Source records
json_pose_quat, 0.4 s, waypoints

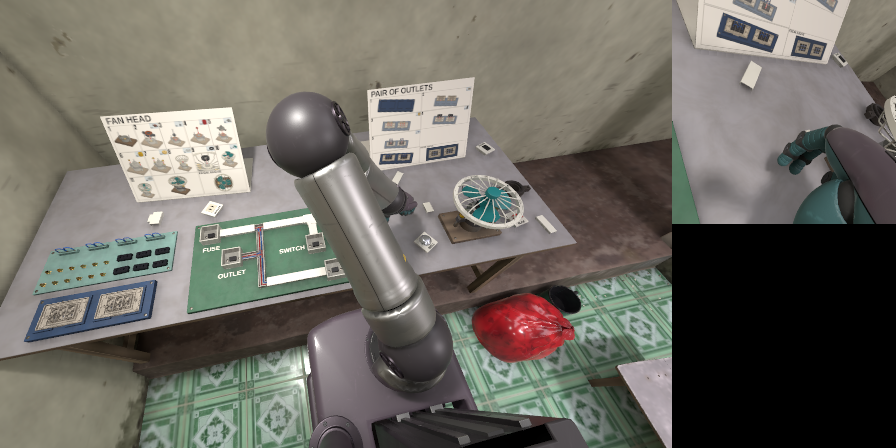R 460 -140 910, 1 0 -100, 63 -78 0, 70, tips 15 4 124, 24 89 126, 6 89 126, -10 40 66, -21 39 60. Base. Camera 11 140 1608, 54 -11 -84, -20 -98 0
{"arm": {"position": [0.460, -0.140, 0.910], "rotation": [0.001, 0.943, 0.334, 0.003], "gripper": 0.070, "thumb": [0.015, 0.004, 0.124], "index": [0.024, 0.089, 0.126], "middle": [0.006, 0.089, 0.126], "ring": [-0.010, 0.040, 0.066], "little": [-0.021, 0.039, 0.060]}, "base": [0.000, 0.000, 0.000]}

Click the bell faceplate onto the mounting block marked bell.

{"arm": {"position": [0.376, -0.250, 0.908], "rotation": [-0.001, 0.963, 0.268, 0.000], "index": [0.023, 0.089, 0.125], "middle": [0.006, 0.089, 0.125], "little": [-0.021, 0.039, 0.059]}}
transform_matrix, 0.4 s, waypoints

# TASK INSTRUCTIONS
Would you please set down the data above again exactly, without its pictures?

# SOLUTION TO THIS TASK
json_pose_quat, 0.4 s, waypoints

R 460 -140 910, 1 0 -100, 63 -78 0, 70, tips 15 4 124, 24 89 126, 6 89 126, -10 40 66, -21 39 60. Base. Camera 11 140 1608, 54 -11 -84, -20 -98 0
{"arm": {"position": [0.460, -0.140, 0.910], "rotation": [0.001, 0.943, 0.334, 0.003], "gripper": 0.070, "thumb": [0.015, 0.004, 0.124], "index": [0.024, 0.089, 0.126], "middle": [0.006, 0.089, 0.126], "ring": [-0.010, 0.040, 0.066], "little": [-0.021, 0.039, 0.060]}, "base": [0.000, 0.000, 0.000]}

Click the bell faceplate onto the mounting block marked bell.

{"arm": {"position": [0.376, -0.250, 0.908], "rotation": [-0.001, 0.963, 0.268, 0.000], "index": [0.023, 0.089, 0.125], "middle": [0.006, 0.089, 0.125], "little": [-0.021, 0.039, 0.059]}}
transform_matrix, 0.4 s, waypoints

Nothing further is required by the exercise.